Another innovative model with potential to realize the vision of the IOM reports is called the Virtual Dental Home. Designed to improve oral health of vulnerable and underserved populations, this model is being demonstrated in nine sites across California. The populations being served range from children in Head Start centers and elementary schools to older or disabled adults in residential care settings and nursing homes. In this model, allied dental personnel work in community locations and collaborate with dentists who are not in these locations to form a distributed system of care. They use telehealth technology to collaborate with dentists. After consultation with the dentist, they are able to keep the majority of people in these locations healthy using health promotion and prevention education; dental disease risk assessment; preventive procedures such as application of fluoride varnish, dental sealants, dental prophylaxis and periodontal scaling; placing carious teeth in a holding pattern using interim therapeutic restorations (ITR); and tracking and supporting the individual’s need for and compliance with recommendations for additional and follow-up dental services. Placing ITRs has been approved for this project by the California Office of Statewide Health Planning and Development under the Health Workforce Pilot Project application #172.
Finally I’ll briefly mention two other activities that support the IOM vision. In one, a California demonstration project funded by First5 of San Bernardino, trains nurses and social workers to perform an oral health risk assessment for children at risk of having a developmental disability. The nurses and social workers perform the risk assessment, triage family needs, provide education and information and apply fluoride varnish for children at risk of developing dental caries. Integrating oral health activities into the professional activities of nurses and social workers could be a key to vastly increasing the number of professionals engaged in oral health activities.

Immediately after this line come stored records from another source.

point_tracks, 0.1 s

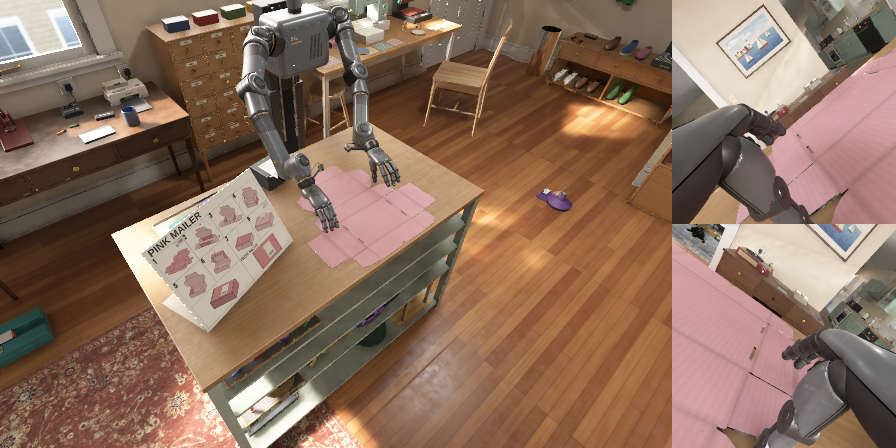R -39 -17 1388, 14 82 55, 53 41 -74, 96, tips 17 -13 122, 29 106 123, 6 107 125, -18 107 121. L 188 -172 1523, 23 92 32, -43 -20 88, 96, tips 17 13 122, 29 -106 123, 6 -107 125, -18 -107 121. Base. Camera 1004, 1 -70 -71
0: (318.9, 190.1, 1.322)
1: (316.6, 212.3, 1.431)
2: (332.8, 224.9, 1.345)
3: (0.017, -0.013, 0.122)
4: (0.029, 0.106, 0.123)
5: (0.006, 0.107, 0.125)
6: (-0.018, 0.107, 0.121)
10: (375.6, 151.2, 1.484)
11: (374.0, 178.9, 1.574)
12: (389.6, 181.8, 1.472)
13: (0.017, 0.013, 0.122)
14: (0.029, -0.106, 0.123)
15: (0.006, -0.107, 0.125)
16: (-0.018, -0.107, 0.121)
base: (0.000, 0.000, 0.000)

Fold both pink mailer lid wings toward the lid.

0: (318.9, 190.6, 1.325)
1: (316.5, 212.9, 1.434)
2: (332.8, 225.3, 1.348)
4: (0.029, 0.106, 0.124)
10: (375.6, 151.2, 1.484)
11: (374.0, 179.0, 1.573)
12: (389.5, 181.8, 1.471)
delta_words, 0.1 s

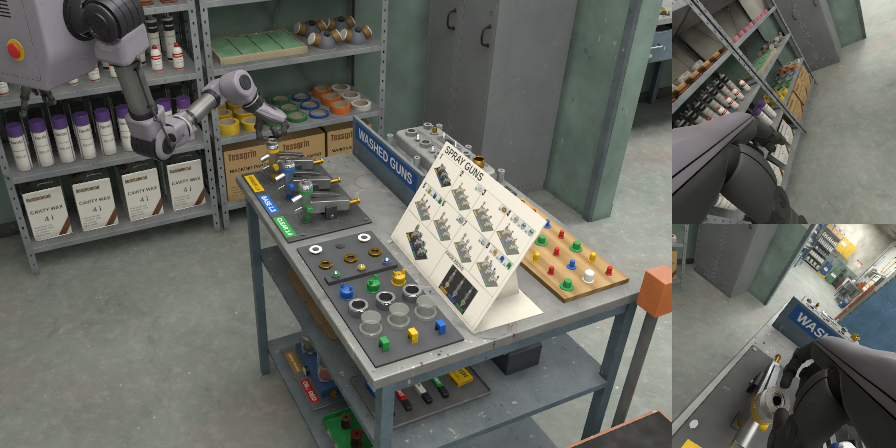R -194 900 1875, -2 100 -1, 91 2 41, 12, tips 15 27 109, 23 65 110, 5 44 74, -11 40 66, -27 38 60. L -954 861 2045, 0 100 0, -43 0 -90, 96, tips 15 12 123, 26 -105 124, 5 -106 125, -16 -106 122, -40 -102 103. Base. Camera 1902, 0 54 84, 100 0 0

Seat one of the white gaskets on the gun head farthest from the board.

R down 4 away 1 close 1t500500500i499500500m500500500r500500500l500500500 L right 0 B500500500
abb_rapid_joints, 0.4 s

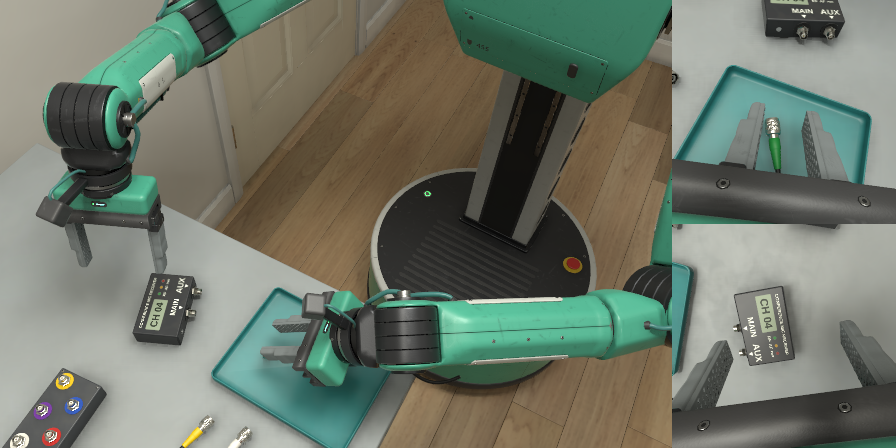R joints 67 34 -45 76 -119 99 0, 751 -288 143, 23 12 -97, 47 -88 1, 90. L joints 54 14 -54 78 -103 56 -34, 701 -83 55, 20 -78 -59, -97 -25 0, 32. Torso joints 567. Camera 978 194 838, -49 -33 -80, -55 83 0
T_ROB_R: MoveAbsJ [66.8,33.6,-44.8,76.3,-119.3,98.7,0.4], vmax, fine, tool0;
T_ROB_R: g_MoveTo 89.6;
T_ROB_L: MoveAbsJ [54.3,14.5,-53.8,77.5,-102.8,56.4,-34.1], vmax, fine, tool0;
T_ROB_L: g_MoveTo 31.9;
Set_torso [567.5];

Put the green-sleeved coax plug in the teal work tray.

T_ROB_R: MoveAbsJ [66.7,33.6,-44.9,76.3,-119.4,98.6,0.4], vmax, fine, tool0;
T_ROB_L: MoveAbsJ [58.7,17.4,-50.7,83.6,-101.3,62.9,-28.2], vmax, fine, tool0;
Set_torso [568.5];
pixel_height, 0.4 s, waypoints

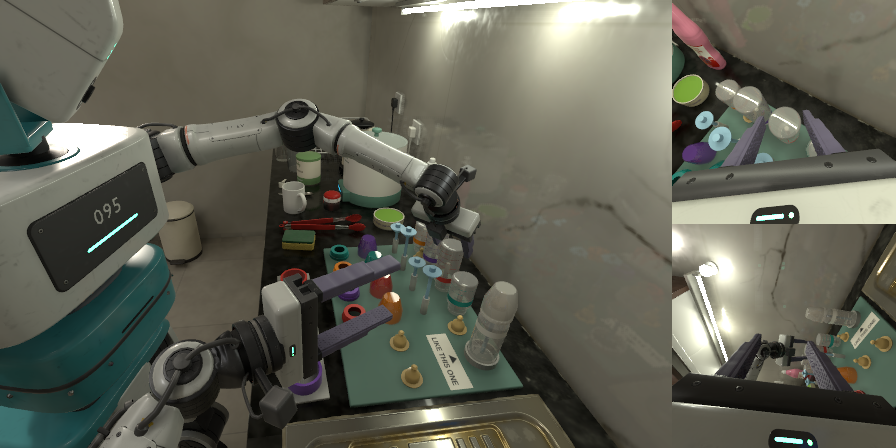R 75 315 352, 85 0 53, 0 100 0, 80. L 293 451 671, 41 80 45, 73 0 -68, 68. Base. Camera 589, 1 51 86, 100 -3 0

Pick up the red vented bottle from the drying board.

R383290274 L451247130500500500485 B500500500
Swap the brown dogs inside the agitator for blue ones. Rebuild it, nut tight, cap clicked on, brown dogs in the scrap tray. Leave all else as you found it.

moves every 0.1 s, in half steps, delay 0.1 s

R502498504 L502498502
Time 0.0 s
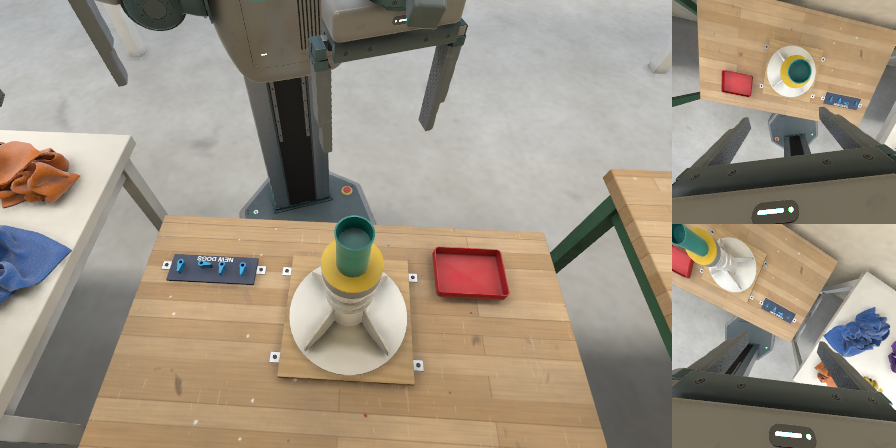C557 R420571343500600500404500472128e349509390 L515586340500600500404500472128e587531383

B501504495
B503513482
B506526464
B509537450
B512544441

The last activity I’ll mention is an effort at the Pacific Center for Special Care at the University of the Pacific School of Dentistry to develop incentive systems that can drive activities toward efforts most likely to improve the oral health of vulnerable and underserved populations. As the IOM reports indicate, incentive systems are critical components of any efforts to improve oral health and it is critical that we align these incentive systems to produce the most value in terms of oral health for vulnerable and underserved populations.
So, the good news in difficult times is that we have unprecedented opportunities to explore innovative ways to improve health and reduce the cost of health care for vulnerable and underserved populations in order to realize the vision of the IOM reports. We need to continue to support the work described here as well as other innovative solutions.